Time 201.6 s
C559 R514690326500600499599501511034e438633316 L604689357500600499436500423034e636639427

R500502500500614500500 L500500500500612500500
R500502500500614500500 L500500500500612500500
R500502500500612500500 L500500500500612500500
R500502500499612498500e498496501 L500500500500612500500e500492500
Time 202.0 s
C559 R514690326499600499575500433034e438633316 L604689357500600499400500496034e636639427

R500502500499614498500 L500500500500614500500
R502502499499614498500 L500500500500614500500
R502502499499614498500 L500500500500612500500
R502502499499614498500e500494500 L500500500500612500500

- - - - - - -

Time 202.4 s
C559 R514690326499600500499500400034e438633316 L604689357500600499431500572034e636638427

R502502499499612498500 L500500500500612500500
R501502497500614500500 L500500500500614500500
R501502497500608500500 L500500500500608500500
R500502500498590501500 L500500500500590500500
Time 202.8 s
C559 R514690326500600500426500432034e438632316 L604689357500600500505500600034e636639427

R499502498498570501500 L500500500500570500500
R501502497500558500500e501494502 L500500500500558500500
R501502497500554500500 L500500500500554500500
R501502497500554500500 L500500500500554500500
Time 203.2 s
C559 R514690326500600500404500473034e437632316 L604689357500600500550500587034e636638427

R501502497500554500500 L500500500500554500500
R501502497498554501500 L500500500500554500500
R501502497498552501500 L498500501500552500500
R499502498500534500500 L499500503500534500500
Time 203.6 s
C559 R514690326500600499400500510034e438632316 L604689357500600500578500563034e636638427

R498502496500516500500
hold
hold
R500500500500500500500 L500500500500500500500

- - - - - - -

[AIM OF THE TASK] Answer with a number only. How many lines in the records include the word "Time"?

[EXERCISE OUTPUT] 6